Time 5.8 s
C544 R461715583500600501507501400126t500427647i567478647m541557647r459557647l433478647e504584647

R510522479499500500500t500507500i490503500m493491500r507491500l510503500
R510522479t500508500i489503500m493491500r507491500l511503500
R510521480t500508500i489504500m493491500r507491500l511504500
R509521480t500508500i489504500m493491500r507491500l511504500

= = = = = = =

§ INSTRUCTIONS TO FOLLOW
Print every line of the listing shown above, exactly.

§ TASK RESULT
Time 5.8 s
C544 R461715583500600501507501400126t500427647i567478647m541557647r459557647l433478647e504584647

R510522479499500500500t500507500i490503500m493491500r507491500l510503500
R510522479t500508500i489503500m493491500r507491500l511503500
R510521480t500508500i489504500m493491500r507491500l511504500
R509521480t500508500i489504500m493491500r507491500l511504500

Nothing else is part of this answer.